Schwarz stand für seine eigenwilligen Ideen vehement ein und legte sich auch mit vielen Widersachern an. Er schrieb gegen die Schlechtigkeit der Welt an und engagierte sich für Menschen, die Unterstützung dringend benötigten, da die Zeiten hart waren. Schwarz reflektierte sie analytisch und kreativ. Sein Engagement half ihm, selbst Erlebtes zu verarbeiten und nicht an Missständen zu scheitern. Und vor allem gelang es ihm immer wieder, anderen Mut zu machen.

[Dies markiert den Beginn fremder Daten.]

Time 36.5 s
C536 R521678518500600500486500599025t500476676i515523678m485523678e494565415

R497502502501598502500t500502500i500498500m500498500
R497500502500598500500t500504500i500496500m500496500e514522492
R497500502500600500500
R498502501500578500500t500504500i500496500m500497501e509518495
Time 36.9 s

Der Stil des neu aufgelegten Buchs über die Geschichte des Geldes ist geprägt von dieser Mischung aus überzeugtem Engagement und pädagogischem Wohlwollen. Das macht es neben seinem informativen Gehalt spannend zu lesen. Und dass die provokativen und umstrittenen Ideen von Schwarz nicht nur naive Utopien sind, sondern durchaus Realitätsbezug aufweisen, zeigt sich nicht nur daran, dass die Schweiz schon vor längerem Gesetze gegen die Bodenspekulation einführte. International werden ebenfalls einzelne Ideen der Freiwirtschaft neu debattiert und teilweise sogar angewendet. So haben Regierungen teilweise erkannt, dass der Geldfluss in der Wirtschaft nicht versiegen darf. Auch der prominente Globalisierungskritiker Joseph Stiglitz warnt vor der Verknappung des Geldes. Denn Wirtschaftskrisen treffen die sozial Benachteiligten am härtesten. Diese haben keine Geldreserven, von denen sie zehren können. Während einzelne Reiche etwas vom vielen Geld verlieren und narzisstisch gekränkt sind, sind für die Armen schon geringfügige Einbussen existenzielle Bedrohungen.

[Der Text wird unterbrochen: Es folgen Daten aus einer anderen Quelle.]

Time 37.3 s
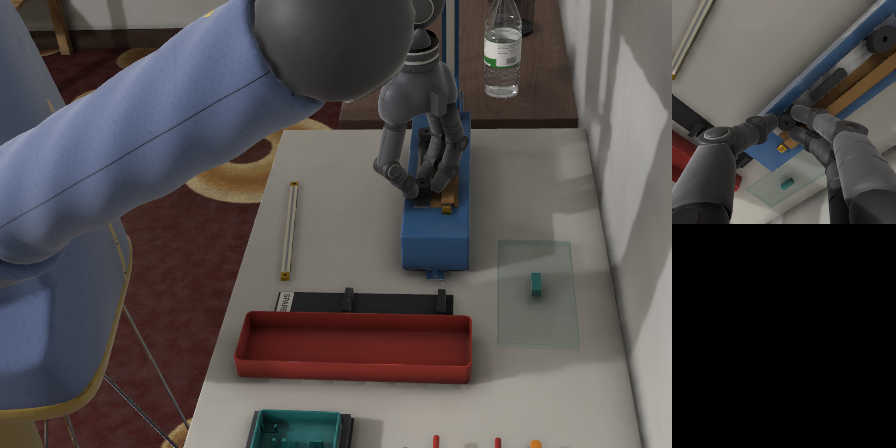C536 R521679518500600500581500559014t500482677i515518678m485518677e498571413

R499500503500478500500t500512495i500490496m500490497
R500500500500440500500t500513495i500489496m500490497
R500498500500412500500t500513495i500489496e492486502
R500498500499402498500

Die aktuelle Situation zeigt deutlich, wie weit wir von einer Gesellschaft entfernt sind, in welcher soziale Ungleichheiten strukturell verhindert werden. Das war das Anliegen von Schwarz. Dafür setzte er sich ein. Sein Engagement für eine bessere Welt beeindruckt, unabhängig davon, wie stimmig und hilfreich seine Lehren der Freiwirtschaft waren und sind.

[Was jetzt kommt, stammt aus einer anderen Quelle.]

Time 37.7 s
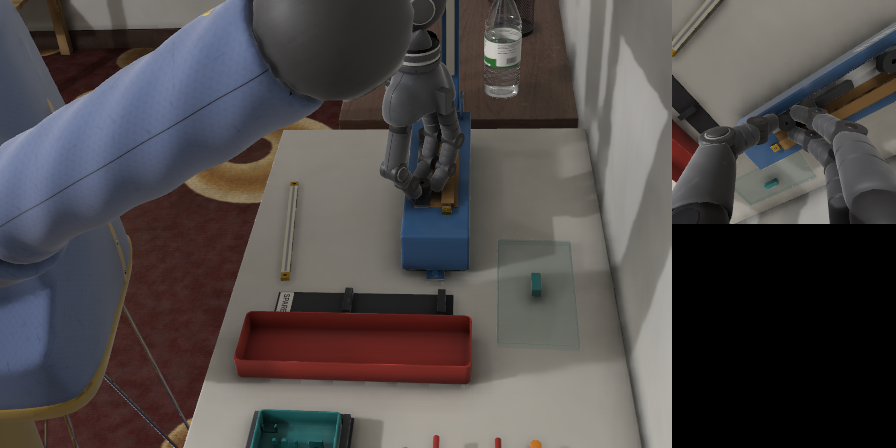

Fritz Schwarz: Segen und Fluch des Geldes in der Geschichte der Völker. Band 1, gebunden, illustriert. Synergia Verlag. Darmstadt 2010. Zirka 260 Seiten

Die Freiwirtschaftslehre

Der deutsche Auswanderer Silvio Gesell (1862–1930) gilt als Gründer der Freiwirtschaftslehre. Gesell wurde um 1890 Opfer der damaligen argentinischen Wirtschaftskrise und begann sich in der Folge Gedanken über radikale Reformen der bestehenden Wirtschaftsordnung zu machen. Er forderte unter anderem die Beseitigung des Zwischenhandels, Zinsfreiheit und Abschaffung des «arbeitslosen Einkommens». Niemand sollte sich nach seiner Theorie etwa durch Verpachten, Vermieten oder spekulatives Verkaufen von Land bereichern können. Gesell wollte auch erreichen, dass Vermögen nicht mehr gehortet wird. Deshalb schlug er vor, die Lebensdauer des Geldes mittels stetiger Wertminderung zu begrenzen («Schwundgeld» oder «rostende Banknote»). Die Bewegung der «Freiwirte» spaltete sich in ihrer Geschichte mehrmals, es bildete sich in den zwanziger Jahren des letzten Jahrhunderts auch eine antisemitische Fraktion. Der deutsche Freiwirtschaftsbund wurde trotz Anbiederung an die Nazis 1934 verboten. In der Schweiz wurde 1951 die sogenannte Freigeldinitiative mit fast neunzig Prozent der Stimmen abgelehnt.